Storyhunting and Spying For Unexpected Thresholds

 

When you see a little two-track road that sneaks between the fence of an abandoned gypsum mine and and sternly marked "private property" and then disappears into a mysterious wood? 

You should absolutely drive down that road because it's guaranteed to be constituted by secrets, mystery and forgotten beauty.  You can also be sure that the spirit of sneaking down that quiet seemingly-deserted road will stay inside of you and guide you down other roads that you might otherwise pass by.  

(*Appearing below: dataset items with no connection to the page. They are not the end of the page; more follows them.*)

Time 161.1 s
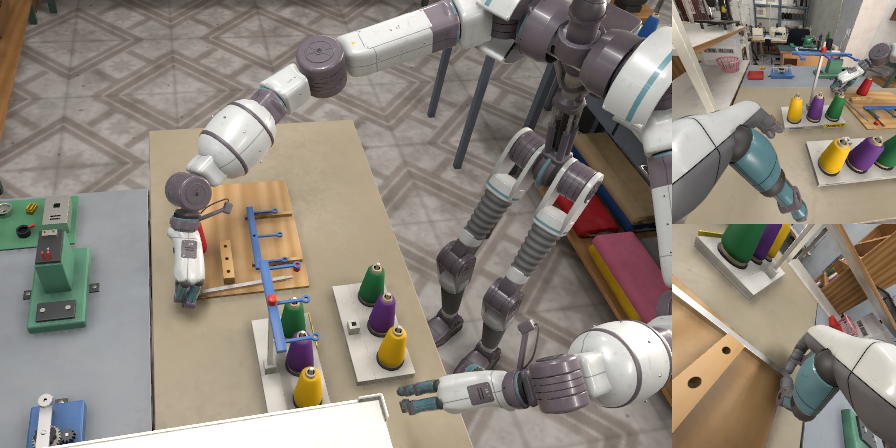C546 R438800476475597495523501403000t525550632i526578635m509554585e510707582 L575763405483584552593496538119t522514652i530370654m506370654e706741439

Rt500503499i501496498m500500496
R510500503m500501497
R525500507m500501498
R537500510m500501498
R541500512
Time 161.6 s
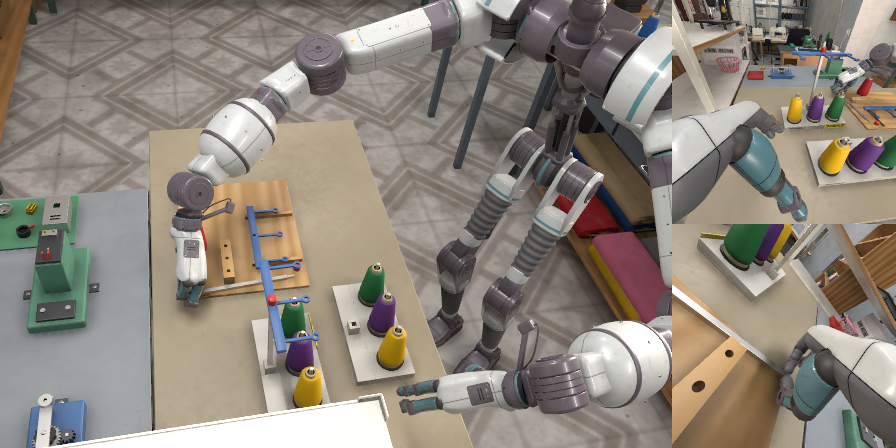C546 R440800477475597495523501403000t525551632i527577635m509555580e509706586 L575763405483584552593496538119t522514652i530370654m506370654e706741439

Small roads marked "Dead End,"  which won't actually truly dead-end until you've seen all kinds of cleverly re-imagined, expressively-adorned former mobile-homes and tiny saltbox houses now embedded into the mountain's slope and making thriving homes for hard-working and imaginative inhabitants.  

And actually the "dead end" will be a new threshold once you arrive.  The ambiguous way the trees and and another fence and a parklike lawn will invite you to get out of the car?  That'll spark creative justifications for  trekking beside more No Trespassing signs (not past them, just parallel to them,) until you work yourself to the place where the road used to cross the North Fork Holston, and you'll find a ghost bridge that used to be half owned by Washington County and half owned by Smyth County, a bridge where long ago the the first unsolved murder in these parts happened.  

You'll find out later how a throat was slit at midnight in the dead center of that bridge.  Maybe both of them had been drinking at the bars that no longer adorn the river's edge here?  Later that day, you'll hear, too, how neither county wanted to claim jurisdiction for investigating the crime, because maybe the murder would unearth too many old stories and implications, grudges and slights.   And so instead the murder remains unsolved (a kind of ghost) and the bridge has disappeared too.  

But hold on to the spirit of the secret road.  It will take you more places you never would have gone, but places that will make you into a better kind of person.  More curious, more reverent, less obedient and more attentive to all the thresholds before you.

#storyhunting with the wise and wonderful Connie Collins.